Housing is such an exciting application of additive manufacturing. I believe that Contour Crafting should partner with both governments and non-profit organizations to scale their impact. The potential for this technology in developing countries is huge, as numerous non-profits work on increasing access to housing but have fallen short in their reach. The low cost of 3D printing a home is particularly remarkable, and governments would certainly be incentivized to partner with Contour Crafting for this reason. One issue that may arise is access to urban land; 68% of the world’s population is projected to live in urban areas by 2050 [1]. Thus, Contour Crafting will need to consider how to apply 3D printing for housing in light of increased urbanization.

[1] 68% of the world population projected to live in urban areas by 2050, says UN. United Nations, Department of Economic and Social Affairs. . Accessed 11/14/18.
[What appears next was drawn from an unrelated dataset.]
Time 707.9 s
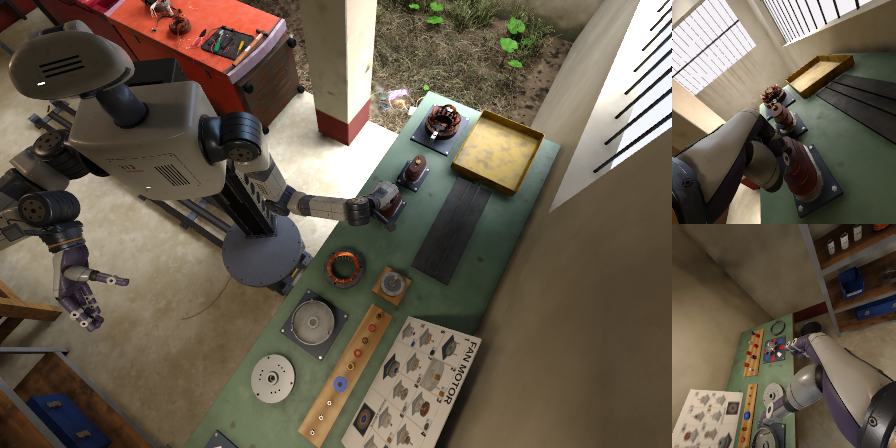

On November 14, 2018, TOM_HBS2020 commented on Crowd-sourcing the Secret of Life: 23andMe and Open Innovation :

Great topic. I agree that it is important to question the quality of 23andMe’s research studies. I would be particularly concerned about selection bias, as individuals choosing to participate in 23andMe may be more homogenous in genetic composition than an entire population. Thus, the generalizability of the studies to other individuals remains low at this time. I would agree that the results must be interpreted responsibly, and question whether the results of these studies are actionable in today’s world. The medical conditions studied in 23andMe result from an interplay of genes and the environment not yet well understood, and so it remains unclear whether individuals are harmed or benefit by making lifestyle changes once aware of their genetic predisposition to certain conditions.